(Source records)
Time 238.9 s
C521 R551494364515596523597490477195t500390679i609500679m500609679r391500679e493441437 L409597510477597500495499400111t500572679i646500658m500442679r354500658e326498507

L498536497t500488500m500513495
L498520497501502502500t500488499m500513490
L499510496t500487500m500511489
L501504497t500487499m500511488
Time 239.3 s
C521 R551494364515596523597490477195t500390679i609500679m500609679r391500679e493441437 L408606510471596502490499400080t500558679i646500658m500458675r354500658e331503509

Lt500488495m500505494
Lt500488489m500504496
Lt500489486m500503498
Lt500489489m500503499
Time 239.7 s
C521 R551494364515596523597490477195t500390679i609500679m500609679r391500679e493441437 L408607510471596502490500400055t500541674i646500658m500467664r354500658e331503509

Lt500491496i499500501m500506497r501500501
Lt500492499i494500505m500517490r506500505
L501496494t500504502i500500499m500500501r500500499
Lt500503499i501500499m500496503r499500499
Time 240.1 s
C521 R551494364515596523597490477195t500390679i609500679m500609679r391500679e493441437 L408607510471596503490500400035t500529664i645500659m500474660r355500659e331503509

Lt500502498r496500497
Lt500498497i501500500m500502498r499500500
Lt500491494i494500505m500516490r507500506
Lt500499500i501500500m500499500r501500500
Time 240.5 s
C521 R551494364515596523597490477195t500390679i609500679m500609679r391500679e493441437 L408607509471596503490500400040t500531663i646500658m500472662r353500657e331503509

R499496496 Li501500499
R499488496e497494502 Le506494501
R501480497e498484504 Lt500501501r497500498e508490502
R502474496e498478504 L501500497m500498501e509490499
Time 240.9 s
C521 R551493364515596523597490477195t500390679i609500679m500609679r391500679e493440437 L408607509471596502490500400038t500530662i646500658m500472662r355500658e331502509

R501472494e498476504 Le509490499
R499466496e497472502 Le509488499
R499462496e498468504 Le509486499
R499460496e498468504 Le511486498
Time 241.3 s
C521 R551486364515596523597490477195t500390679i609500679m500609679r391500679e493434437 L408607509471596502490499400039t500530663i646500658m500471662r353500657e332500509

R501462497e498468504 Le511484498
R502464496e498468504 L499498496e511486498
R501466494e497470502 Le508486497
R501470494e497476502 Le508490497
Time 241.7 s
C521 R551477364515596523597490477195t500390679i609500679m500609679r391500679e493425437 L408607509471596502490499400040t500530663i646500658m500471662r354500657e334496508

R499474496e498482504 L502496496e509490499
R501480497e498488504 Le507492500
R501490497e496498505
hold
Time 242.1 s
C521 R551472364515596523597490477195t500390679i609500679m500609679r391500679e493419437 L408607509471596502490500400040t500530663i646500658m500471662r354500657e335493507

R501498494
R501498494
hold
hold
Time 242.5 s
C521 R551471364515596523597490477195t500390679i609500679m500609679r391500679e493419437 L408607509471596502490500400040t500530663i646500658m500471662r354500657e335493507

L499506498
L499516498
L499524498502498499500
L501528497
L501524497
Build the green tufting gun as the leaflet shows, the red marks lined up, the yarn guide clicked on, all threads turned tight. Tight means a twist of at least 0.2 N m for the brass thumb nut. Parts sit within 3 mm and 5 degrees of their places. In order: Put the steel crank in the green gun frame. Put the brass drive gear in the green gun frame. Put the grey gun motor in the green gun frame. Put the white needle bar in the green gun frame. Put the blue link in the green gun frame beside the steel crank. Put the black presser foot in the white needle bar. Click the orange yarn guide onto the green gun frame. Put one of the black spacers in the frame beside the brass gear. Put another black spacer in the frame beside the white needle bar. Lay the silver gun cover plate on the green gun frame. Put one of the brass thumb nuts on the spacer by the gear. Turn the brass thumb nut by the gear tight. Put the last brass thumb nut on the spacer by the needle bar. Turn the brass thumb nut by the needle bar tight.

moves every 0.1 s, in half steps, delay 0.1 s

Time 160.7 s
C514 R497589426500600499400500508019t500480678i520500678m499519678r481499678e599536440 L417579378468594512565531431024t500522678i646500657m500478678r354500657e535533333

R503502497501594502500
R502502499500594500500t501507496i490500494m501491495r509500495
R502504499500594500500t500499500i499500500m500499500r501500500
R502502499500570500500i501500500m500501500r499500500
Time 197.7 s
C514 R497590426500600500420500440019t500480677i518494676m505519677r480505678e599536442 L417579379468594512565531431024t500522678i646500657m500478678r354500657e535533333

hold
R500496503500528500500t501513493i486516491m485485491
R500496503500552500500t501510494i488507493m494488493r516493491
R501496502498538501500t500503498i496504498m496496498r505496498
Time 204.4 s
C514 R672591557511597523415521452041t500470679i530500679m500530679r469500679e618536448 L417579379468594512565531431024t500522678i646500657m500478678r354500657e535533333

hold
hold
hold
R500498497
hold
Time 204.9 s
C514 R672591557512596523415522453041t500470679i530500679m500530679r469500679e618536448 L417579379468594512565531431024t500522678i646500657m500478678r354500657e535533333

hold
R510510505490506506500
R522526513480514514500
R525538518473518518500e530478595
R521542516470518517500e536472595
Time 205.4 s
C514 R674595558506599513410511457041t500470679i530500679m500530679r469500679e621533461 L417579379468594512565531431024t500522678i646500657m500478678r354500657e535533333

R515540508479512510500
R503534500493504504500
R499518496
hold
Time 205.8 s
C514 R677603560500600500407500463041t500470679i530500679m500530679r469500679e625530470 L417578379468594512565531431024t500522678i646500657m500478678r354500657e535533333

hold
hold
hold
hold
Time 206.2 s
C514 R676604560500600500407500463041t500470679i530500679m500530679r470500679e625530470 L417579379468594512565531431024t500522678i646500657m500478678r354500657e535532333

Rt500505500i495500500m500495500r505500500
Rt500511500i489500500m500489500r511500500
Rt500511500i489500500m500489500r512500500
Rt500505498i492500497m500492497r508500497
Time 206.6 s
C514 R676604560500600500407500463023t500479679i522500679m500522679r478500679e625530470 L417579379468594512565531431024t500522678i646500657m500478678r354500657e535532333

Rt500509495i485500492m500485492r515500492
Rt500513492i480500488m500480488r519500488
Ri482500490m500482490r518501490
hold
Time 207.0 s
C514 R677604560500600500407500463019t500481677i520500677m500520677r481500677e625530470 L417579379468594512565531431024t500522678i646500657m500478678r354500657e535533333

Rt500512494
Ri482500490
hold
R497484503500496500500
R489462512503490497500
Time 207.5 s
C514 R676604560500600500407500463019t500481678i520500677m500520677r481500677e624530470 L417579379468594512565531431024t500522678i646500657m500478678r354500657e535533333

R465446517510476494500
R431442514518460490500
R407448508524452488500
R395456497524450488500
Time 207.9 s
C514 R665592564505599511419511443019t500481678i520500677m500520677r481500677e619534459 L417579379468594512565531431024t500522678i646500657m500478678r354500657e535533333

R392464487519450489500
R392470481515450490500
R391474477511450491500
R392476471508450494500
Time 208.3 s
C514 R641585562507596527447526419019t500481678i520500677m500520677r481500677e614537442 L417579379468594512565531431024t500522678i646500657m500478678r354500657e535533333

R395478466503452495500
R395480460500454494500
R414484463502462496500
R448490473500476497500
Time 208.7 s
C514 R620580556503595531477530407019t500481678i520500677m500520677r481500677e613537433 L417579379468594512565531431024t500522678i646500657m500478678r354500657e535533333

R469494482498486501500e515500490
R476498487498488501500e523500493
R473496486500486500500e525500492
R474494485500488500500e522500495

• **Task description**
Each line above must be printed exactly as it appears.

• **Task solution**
Time 238.9 s
C521 R551494364515596523597490477195t500390679i609500679m500609679r391500679e493441437 L409597510477597500495499400111t500572679i646500658m500442679r354500658e326498507

L498536497t500488500m500513495
L498520497501502502500t500488499m500513490
L499510496t500487500m500511489
L501504497t500487499m500511488
Time 239.3 s
C521 R551494364515596523597490477195t500390679i609500679m500609679r391500679e493441437 L408606510471596502490499400080t500558679i646500658m500458675r354500658e331503509

Lt500488495m500505494
Lt500488489m500504496
Lt500489486m500503498
Lt500489489m500503499
Time 239.7 s
C521 R551494364515596523597490477195t500390679i609500679m500609679r391500679e493441437 L408607510471596502490500400055t500541674i646500658m500467664r354500658e331503509

Lt500491496i499500501m500506497r501500501
Lt500492499i494500505m500517490r506500505
L501496494t500504502i500500499m500500501r500500499
Lt500503499i501500499m500496503r499500499
Time 240.1 s
C521 R551494364515596523597490477195t500390679i609500679m500609679r391500679e493441437 L408607510471596503490500400035t500529664i645500659m500474660r355500659e331503509

Lt500502498r496500497
Lt500498497i501500500m500502498r499500500
Lt500491494i494500505m500516490r507500506
Lt500499500i501500500m500499500r501500500
Time 240.5 s
C521 R551494364515596523597490477195t500390679i609500679m500609679r391500679e493441437 L408607509471596503490500400040t500531663i646500658m500472662r353500657e331503509

R499496496 Li501500499
R499488496e497494502 Le506494501
R501480497e498484504 Lt500501501r497500498e508490502
R502474496e498478504 L501500497m500498501e509490499
Time 240.9 s
C521 R551493364515596523597490477195t500390679i609500679m500609679r391500679e493440437 L408607509471596502490500400038t500530662i646500658m500472662r355500658e331502509

R501472494e498476504 Le509490499
R499466496e497472502 Le509488499
R499462496e498468504 Le509486499
R499460496e498468504 Le511486498
Time 241.3 s
C521 R551486364515596523597490477195t500390679i609500679m500609679r391500679e493434437 L408607509471596502490499400039t500530663i646500658m500471662r353500657e332500509

R501462497e498468504 Le511484498
R502464496e498468504 L499498496e511486498
R501466494e497470502 Le508486497
R501470494e497476502 Le508490497
Time 241.7 s
C521 R551477364515596523597490477195t500390679i609500679m500609679r391500679e493425437 L408607509471596502490499400040t500530663i646500658m500471662r354500657e334496508

R499474496e498482504 L502496496e509490499
R501480497e498488504 Le507492500
R501490497e496498505
hold
Time 242.1 s
C521 R551472364515596523597490477195t500390679i609500679m500609679r391500679e493419437 L408607509471596502490500400040t500530663i646500658m500471662r354500657e335493507

R501498494
R501498494
hold
hold
Time 242.5 s
C521 R551471364515596523597490477195t500390679i609500679m500609679r391500679e493419437 L408607509471596502490500400040t500530663i646500658m500471662r354500657e335493507

L499506498
L499516498
L499524498502498499500
L501528497
L501524497
Build the green tufting gun as the leaflet shows, the red marks lined up, the yarn guide clicked on, all threads turned tight. Tight means a twist of at least 0.2 N m for the brass thumb nut. Parts sit within 3 mm and 5 degrees of their places. In order: Put the steel crank in the green gun frame. Put the brass drive gear in the green gun frame. Put the grey gun motor in the green gun frame. Put the white needle bar in the green gun frame. Put the blue link in the green gun frame beside the steel crank. Put the black presser foot in the white needle bar. Click the orange yarn guide onto the green gun frame. Put one of the black spacers in the frame beside the brass gear. Put another black spacer in the frame beside the white needle bar. Lay the silver gun cover plate on the green gun frame. Put one of the brass thumb nuts on the spacer by the gear. Turn the brass thumb nut by the gear tight. Put the last brass thumb nut on the spacer by the needle bar. Turn the brass thumb nut by the needle bar tight.

moves every 0.1 s, in half steps, delay 0.1 s

Time 160.7 s
C514 R497589426500600499400500508019t500480678i520500678m499519678r481499678e599536440 L417579378468594512565531431024t500522678i646500657m500478678r354500657e535533333

R503502497501594502500
R502502499500594500500t501507496i490500494m501491495r509500495
R502504499500594500500t500499500i499500500m500499500r501500500
R502502499500570500500i501500500m500501500r499500500
Time 197.7 s
C514 R497590426500600500420500440019t500480677i518494676m505519677r480505678e599536442 L417579379468594512565531431024t500522678i646500657m500478678r354500657e535533333

hold
R500496503500528500500t501513493i486516491m485485491
R500496503500552500500t501510494i488507493m494488493r516493491
R501496502498538501500t500503498i496504498m496496498r505496498
Time 204.4 s
C514 R672591557511597523415521452041t500470679i530500679m500530679r469500679e618536448 L417579379468594512565531431024t500522678i646500657m500478678r354500657e535533333

hold
hold
hold
R500498497
hold
Time 204.9 s
C514 R672591557512596523415522453041t500470679i530500679m500530679r469500679e618536448 L417579379468594512565531431024t500522678i646500657m500478678r354500657e535533333

hold
R510510505490506506500
R522526513480514514500
R525538518473518518500e530478595
R521542516470518517500e536472595
Time 205.4 s
C514 R674595558506599513410511457041t500470679i530500679m500530679r469500679e621533461 L417579379468594512565531431024t500522678i646500657m500478678r354500657e535533333

R515540508479512510500
R503534500493504504500
R499518496
hold
Time 205.8 s
C514 R677603560500600500407500463041t500470679i530500679m500530679r469500679e625530470 L417578379468594512565531431024t500522678i646500657m500478678r354500657e535533333

hold
hold
hold
hold
Time 206.2 s
C514 R676604560500600500407500463041t500470679i530500679m500530679r470500679e625530470 L417579379468594512565531431024t500522678i646500657m500478678r354500657e535532333

Rt500505500i495500500m500495500r505500500
Rt500511500i489500500m500489500r511500500
Rt500511500i489500500m500489500r512500500
Rt500505498i492500497m500492497r508500497
Time 206.6 s
C514 R676604560500600500407500463023t500479679i522500679m500522679r478500679e625530470 L417579379468594512565531431024t500522678i646500657m500478678r354500657e535532333

Rt500509495i485500492m500485492r515500492
Rt500513492i480500488m500480488r519500488
Ri482500490m500482490r518501490
hold
Time 207.0 s
C514 R677604560500600500407500463019t500481677i520500677m500520677r481500677e625530470 L417579379468594512565531431024t500522678i646500657m500478678r354500657e535533333

Rt500512494
Ri482500490
hold
R497484503500496500500
R489462512503490497500
Time 207.5 s
C514 R676604560500600500407500463019t500481678i520500677m500520677r481500677e624530470 L417579379468594512565531431024t500522678i646500657m500478678r354500657e535533333

R465446517510476494500
R431442514518460490500
R407448508524452488500
R395456497524450488500
Time 207.9 s
C514 R665592564505599511419511443019t500481678i520500677m500520677r481500677e619534459 L417579379468594512565531431024t500522678i646500657m500478678r354500657e535533333

R392464487519450489500
R392470481515450490500
R391474477511450491500
R392476471508450494500
Time 208.3 s
C514 R641585562507596527447526419019t500481678i520500677m500520677r481500677e614537442 L417579379468594512565531431024t500522678i646500657m500478678r354500657e535533333

R395478466503452495500
R395480460500454494500
R414484463502462496500
R448490473500476497500
Time 208.7 s
C514 R620580556503595531477530407019t500481678i520500677m500520677r481500677e613537433 L417579379468594512565531431024t500522678i646500657m500478678r354500657e535533333

R469494482498486501500e515500490
R476498487498488501500e523500493
R473496486500486500500e525500492
R474494485500488500500e522500495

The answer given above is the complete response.